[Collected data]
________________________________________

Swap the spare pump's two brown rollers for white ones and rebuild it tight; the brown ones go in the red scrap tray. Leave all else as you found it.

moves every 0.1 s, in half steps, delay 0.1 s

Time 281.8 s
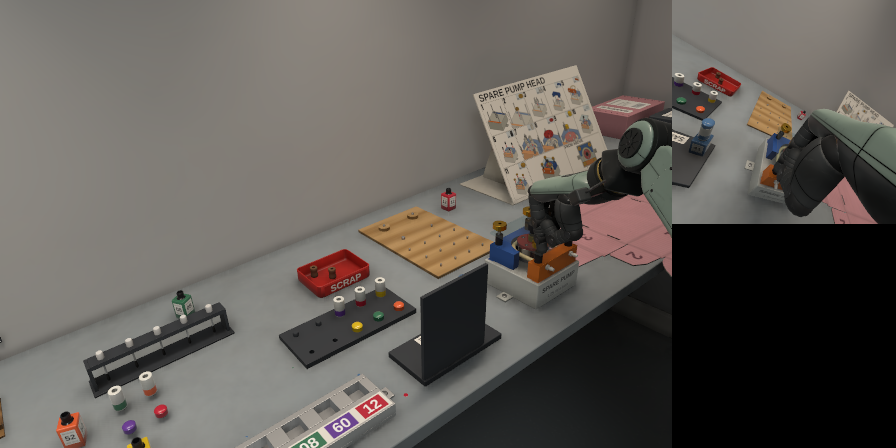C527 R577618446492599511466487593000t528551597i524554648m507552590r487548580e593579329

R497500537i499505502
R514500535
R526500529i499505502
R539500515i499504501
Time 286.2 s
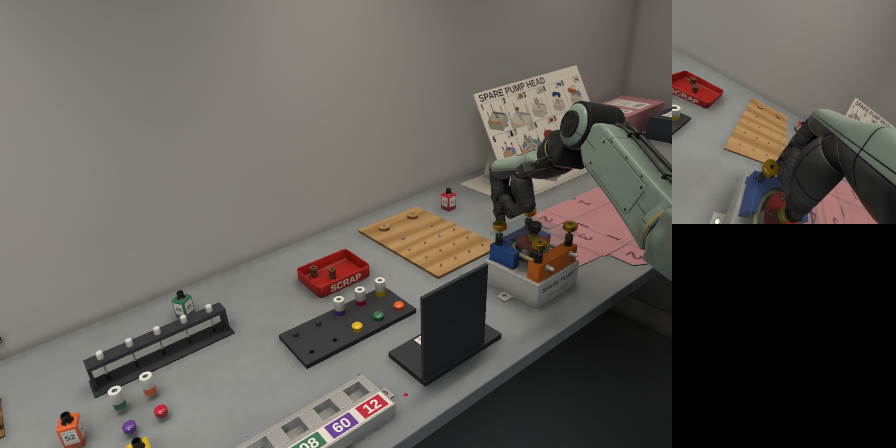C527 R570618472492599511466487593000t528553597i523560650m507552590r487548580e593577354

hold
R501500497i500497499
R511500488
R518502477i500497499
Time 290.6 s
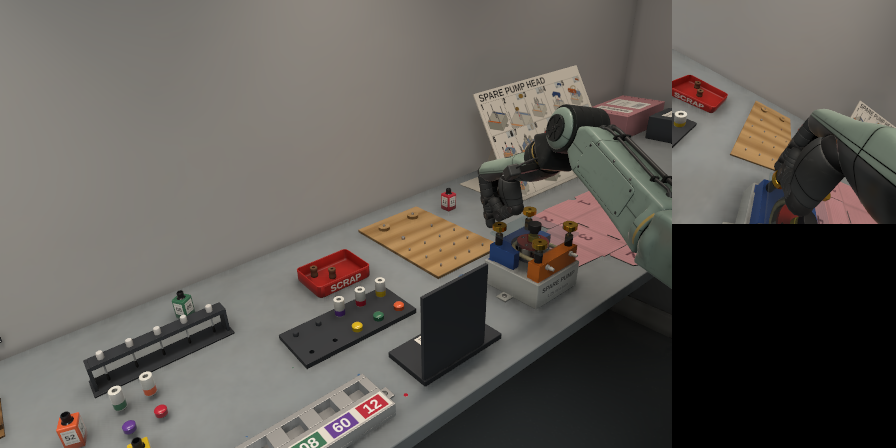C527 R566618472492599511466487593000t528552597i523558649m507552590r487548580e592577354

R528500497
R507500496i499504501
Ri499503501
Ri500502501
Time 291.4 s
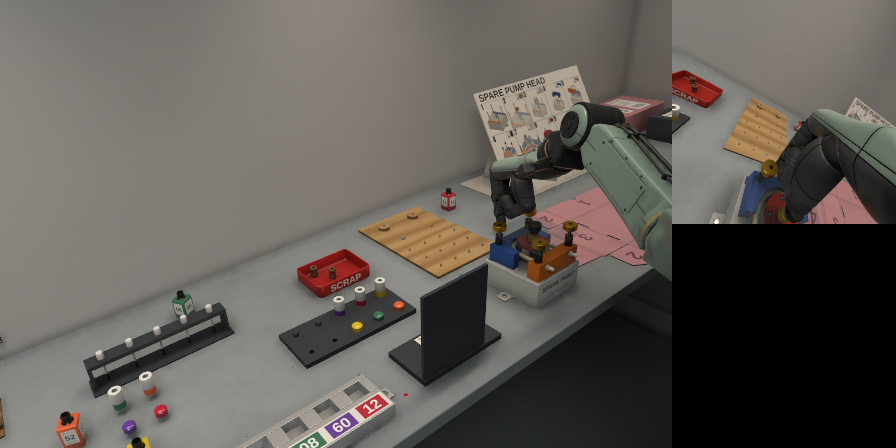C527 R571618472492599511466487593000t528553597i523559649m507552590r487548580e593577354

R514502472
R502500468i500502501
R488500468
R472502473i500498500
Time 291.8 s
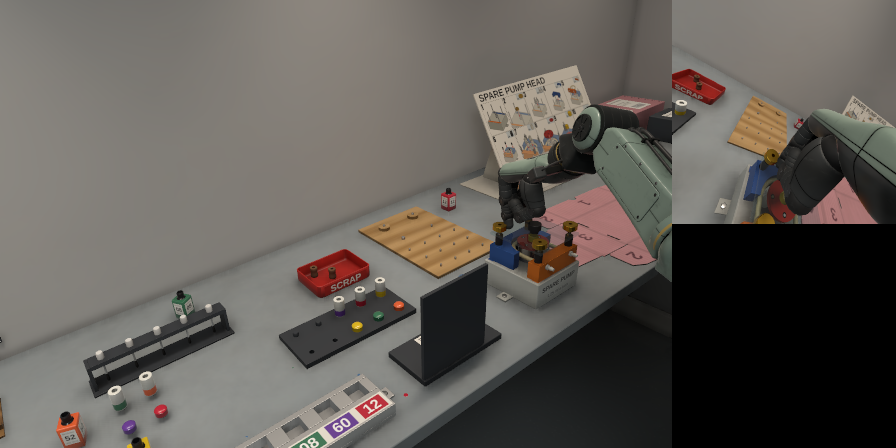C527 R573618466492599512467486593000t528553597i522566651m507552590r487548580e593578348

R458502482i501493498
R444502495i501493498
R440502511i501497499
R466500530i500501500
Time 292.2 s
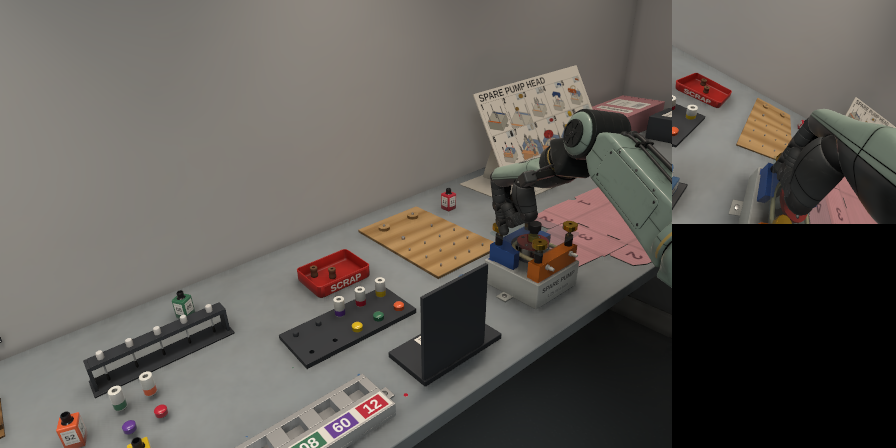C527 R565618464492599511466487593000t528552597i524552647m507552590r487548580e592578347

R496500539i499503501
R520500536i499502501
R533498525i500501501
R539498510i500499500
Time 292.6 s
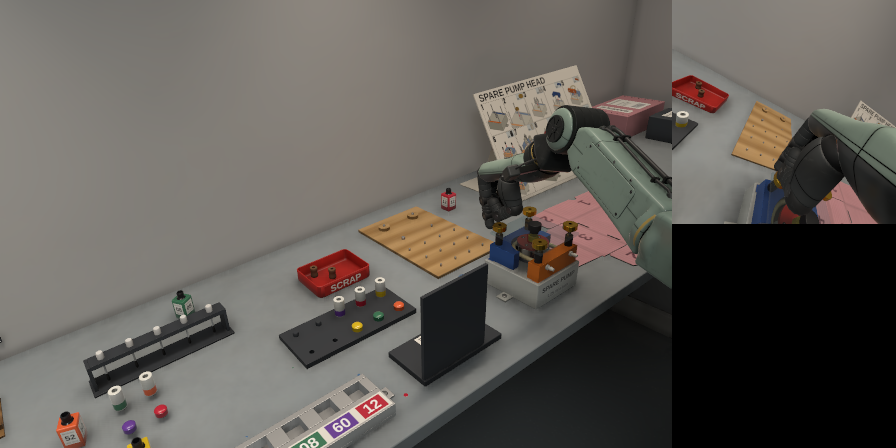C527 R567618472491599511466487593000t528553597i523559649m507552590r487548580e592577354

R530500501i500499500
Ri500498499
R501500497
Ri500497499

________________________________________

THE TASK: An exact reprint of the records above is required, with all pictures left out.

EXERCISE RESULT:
Swap the spare pump's two brown rollers for white ones and rebuild it tight; the brown ones go in the red scrap tray. Leave all else as you found it.

moves every 0.1 s, in half steps, delay 0.1 s

Time 281.8 s
C527 R577618446492599511466487593000t528551597i524554648m507552590r487548580e593579329

R497500537i499505502
R514500535
R526500529i499505502
R539500515i499504501
Time 286.2 s
C527 R570618472492599511466487593000t528553597i523560650m507552590r487548580e593577354

hold
R501500497i500497499
R511500488
R518502477i500497499
Time 290.6 s
C527 R566618472492599511466487593000t528552597i523558649m507552590r487548580e592577354

R528500497
R507500496i499504501
Ri499503501
Ri500502501
Time 291.4 s
C527 R571618472492599511466487593000t528553597i523559649m507552590r487548580e593577354

R514502472
R502500468i500502501
R488500468
R472502473i500498500
Time 291.8 s
C527 R573618466492599512467486593000t528553597i522566651m507552590r487548580e593578348

R458502482i501493498
R444502495i501493498
R440502511i501497499
R466500530i500501500
Time 292.2 s
C527 R565618464492599511466487593000t528552597i524552647m507552590r487548580e592578347

R496500539i499503501
R520500536i499502501
R533498525i500501501
R539498510i500499500
Time 292.6 s
C527 R567618472491599511466487593000t528553597i523559649m507552590r487548580e592577354

R530500501i500499500
Ri500498499
R501500497
Ri500497499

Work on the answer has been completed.